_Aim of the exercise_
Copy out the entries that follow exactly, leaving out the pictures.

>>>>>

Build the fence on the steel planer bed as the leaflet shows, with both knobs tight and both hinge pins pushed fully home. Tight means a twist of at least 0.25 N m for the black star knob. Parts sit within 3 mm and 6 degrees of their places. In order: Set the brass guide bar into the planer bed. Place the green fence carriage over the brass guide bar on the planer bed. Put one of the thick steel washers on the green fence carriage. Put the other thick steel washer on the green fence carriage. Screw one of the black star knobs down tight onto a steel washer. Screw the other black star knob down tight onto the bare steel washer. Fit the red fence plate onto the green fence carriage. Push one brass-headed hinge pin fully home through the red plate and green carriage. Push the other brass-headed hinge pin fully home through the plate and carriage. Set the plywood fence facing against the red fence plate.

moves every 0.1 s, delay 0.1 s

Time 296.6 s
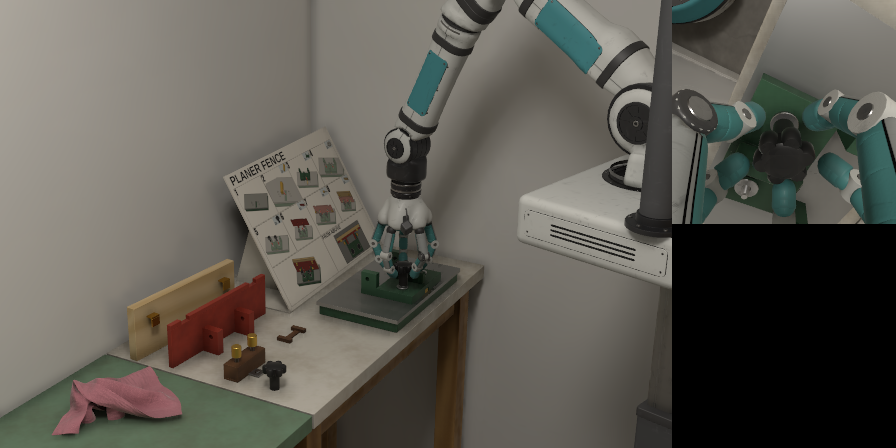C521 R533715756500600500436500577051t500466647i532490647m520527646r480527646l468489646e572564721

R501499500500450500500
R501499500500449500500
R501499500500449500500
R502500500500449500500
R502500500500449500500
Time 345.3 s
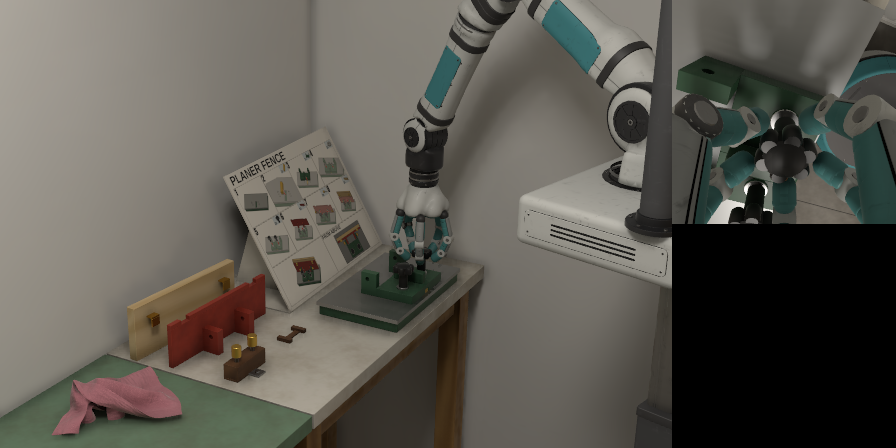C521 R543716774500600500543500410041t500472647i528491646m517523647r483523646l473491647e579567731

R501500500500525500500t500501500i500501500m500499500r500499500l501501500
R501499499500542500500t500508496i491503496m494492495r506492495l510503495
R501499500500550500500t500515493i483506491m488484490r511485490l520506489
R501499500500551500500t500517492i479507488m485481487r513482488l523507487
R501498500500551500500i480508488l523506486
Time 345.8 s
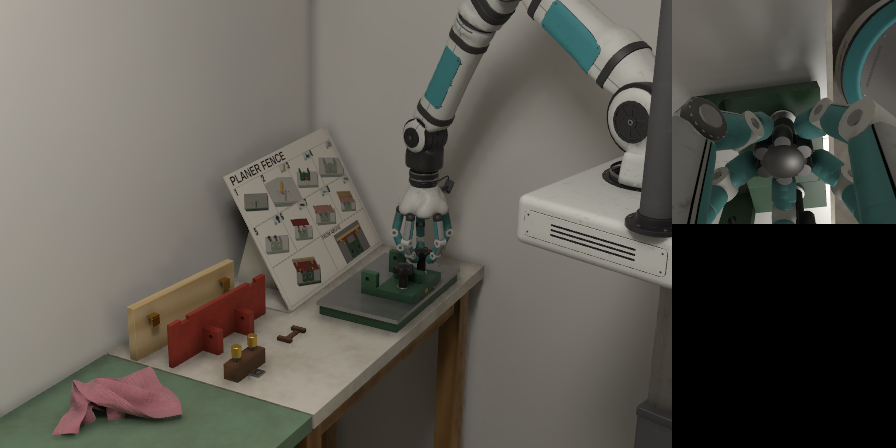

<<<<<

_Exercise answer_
Build the fence on the steel planer bed as the leaflet shows, with both knobs tight and both hinge pins pushed fully home. Tight means a twist of at least 0.25 N m for the black star knob. Parts sit within 3 mm and 6 degrees of their places. In order: Set the brass guide bar into the planer bed. Place the green fence carriage over the brass guide bar on the planer bed. Put one of the thick steel washers on the green fence carriage. Put the other thick steel washer on the green fence carriage. Screw one of the black star knobs down tight onto a steel washer. Screw the other black star knob down tight onto the bare steel washer. Fit the red fence plate onto the green fence carriage. Push one brass-headed hinge pin fully home through the red plate and green carriage. Push the other brass-headed hinge pin fully home through the plate and carriage. Set the plywood fence facing against the red fence plate.

moves every 0.1 s, delay 0.1 s

Time 296.6 s
C521 R533715756500600500436500577051t500466647i532490647m520527646r480527646l468489646e572564721

R501499500500450500500
R501499500500449500500
R501499500500449500500
R502500500500449500500
R502500500500449500500
Time 345.3 s
C521 R543716774500600500543500410041t500472647i528491646m517523647r483523646l473491647e579567731

R501500500500525500500t500501500i500501500m500499500r500499500l501501500
R501499499500542500500t500508496i491503496m494492495r506492495l510503495
R501499500500550500500t500515493i483506491m488484490r511485490l520506489
R501499500500551500500t500517492i479507488m485481487r513482488l523507487
R501498500500551500500i480508488l523506486
Time 345.8 s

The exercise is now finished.